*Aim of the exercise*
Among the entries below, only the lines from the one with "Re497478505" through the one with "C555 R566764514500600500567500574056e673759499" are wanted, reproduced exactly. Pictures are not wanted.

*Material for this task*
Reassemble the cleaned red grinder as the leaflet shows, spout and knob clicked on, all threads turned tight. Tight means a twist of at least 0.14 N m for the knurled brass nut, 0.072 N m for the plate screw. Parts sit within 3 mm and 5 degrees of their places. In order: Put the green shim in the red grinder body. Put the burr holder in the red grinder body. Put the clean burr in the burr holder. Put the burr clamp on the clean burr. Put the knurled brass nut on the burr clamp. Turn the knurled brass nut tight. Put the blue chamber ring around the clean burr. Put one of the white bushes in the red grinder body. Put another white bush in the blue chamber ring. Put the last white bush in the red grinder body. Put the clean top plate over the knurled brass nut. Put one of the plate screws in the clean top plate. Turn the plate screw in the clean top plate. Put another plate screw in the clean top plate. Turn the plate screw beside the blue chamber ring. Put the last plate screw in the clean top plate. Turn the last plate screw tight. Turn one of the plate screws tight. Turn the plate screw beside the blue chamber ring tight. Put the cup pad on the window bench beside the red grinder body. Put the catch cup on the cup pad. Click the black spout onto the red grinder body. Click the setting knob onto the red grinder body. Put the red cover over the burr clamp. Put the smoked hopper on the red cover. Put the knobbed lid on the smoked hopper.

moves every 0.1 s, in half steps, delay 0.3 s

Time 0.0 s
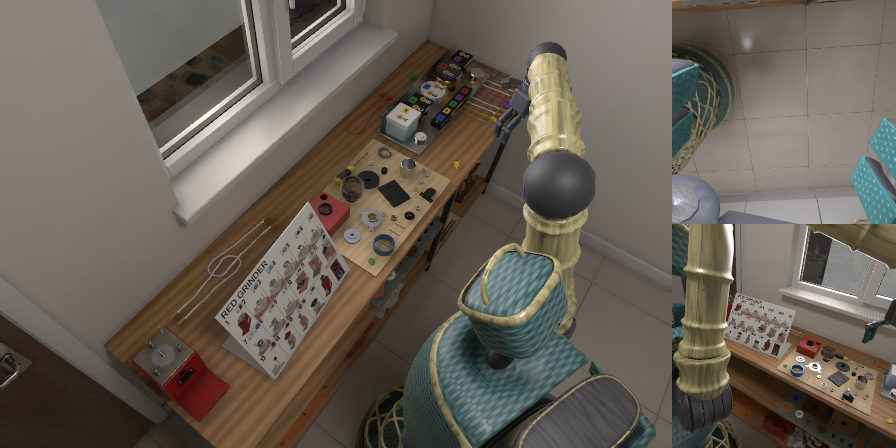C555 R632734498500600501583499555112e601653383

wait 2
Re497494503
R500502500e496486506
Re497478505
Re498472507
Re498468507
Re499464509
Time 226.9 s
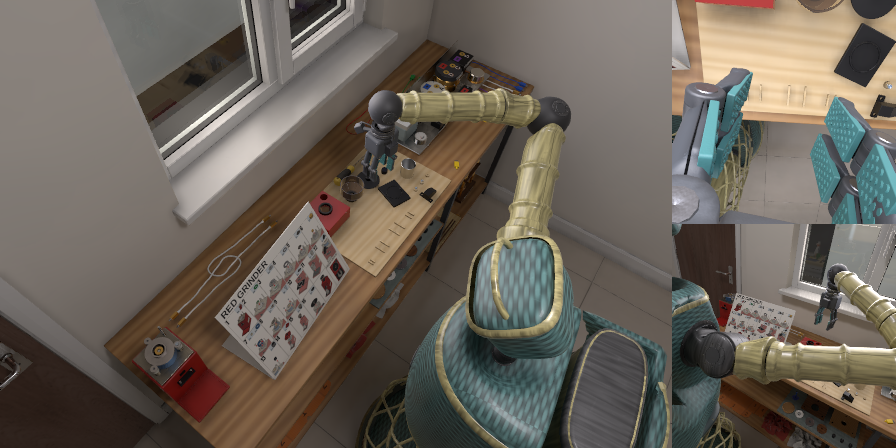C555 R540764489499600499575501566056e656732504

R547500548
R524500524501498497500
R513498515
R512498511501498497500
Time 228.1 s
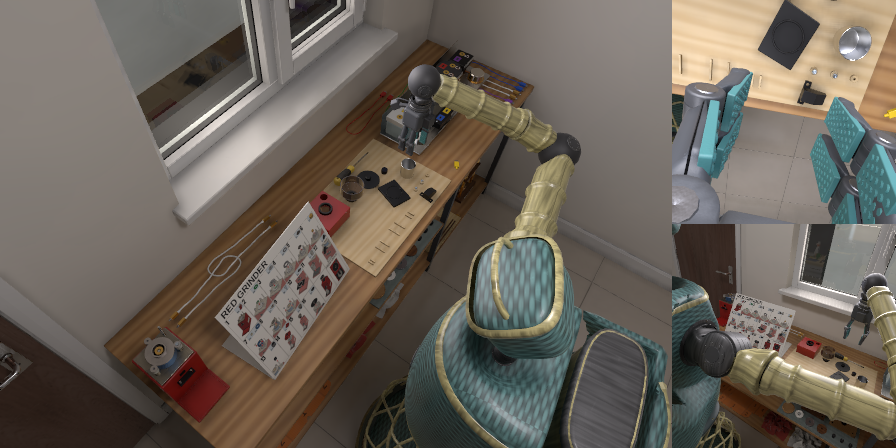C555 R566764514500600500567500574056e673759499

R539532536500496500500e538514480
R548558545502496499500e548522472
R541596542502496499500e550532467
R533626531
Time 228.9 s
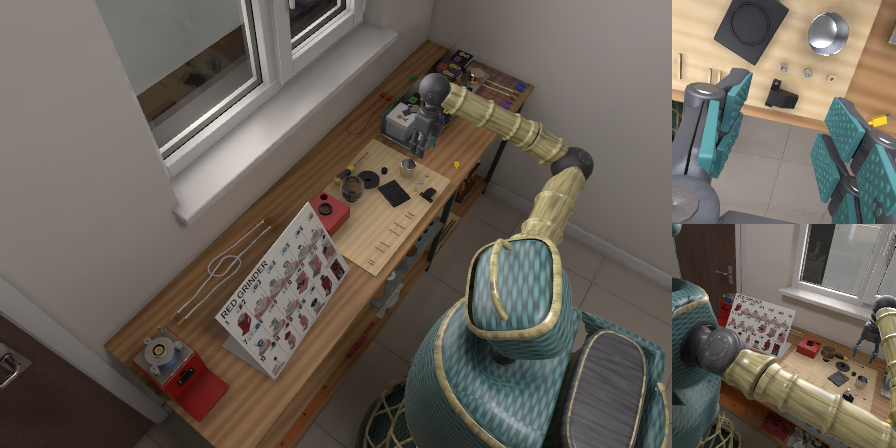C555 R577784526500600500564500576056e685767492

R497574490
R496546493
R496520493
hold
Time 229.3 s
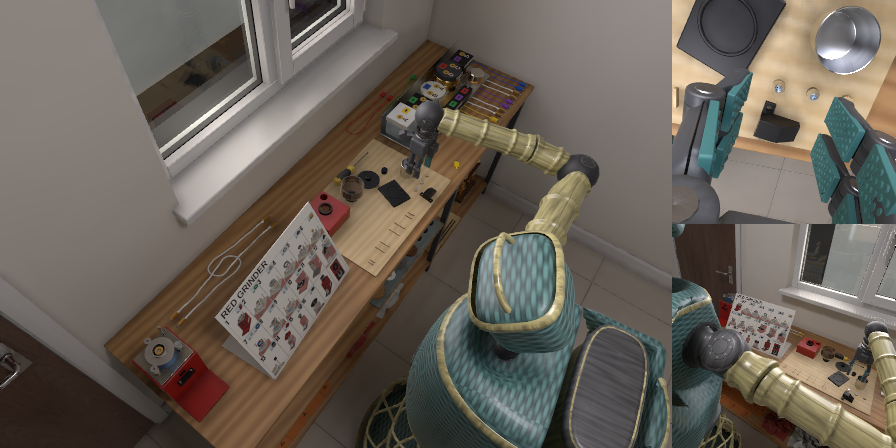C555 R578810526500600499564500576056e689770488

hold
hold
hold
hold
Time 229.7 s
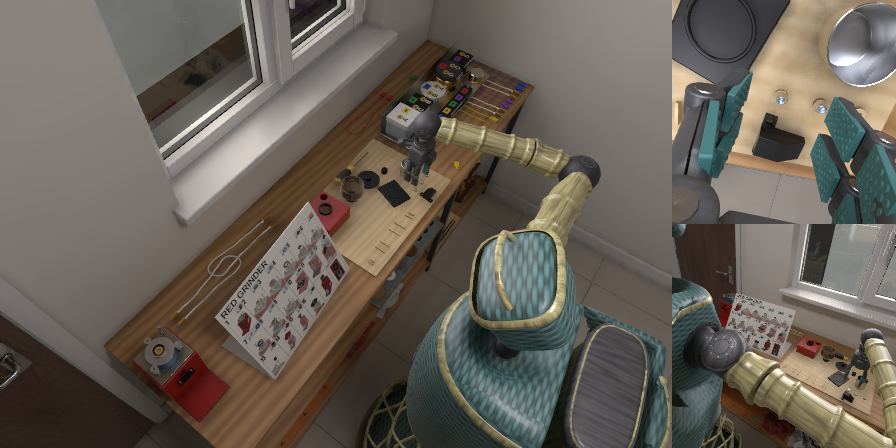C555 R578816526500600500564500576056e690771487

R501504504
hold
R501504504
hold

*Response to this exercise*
Re497478505
Re498472507
Re498468507
Re499464509
Time 226.9 s
C555 R540764489499600499575501566056e656732504

R547500548
R524500524501498497500
R513498515
R512498511501498497500
Time 228.1 s
C555 R566764514500600500567500574056e673759499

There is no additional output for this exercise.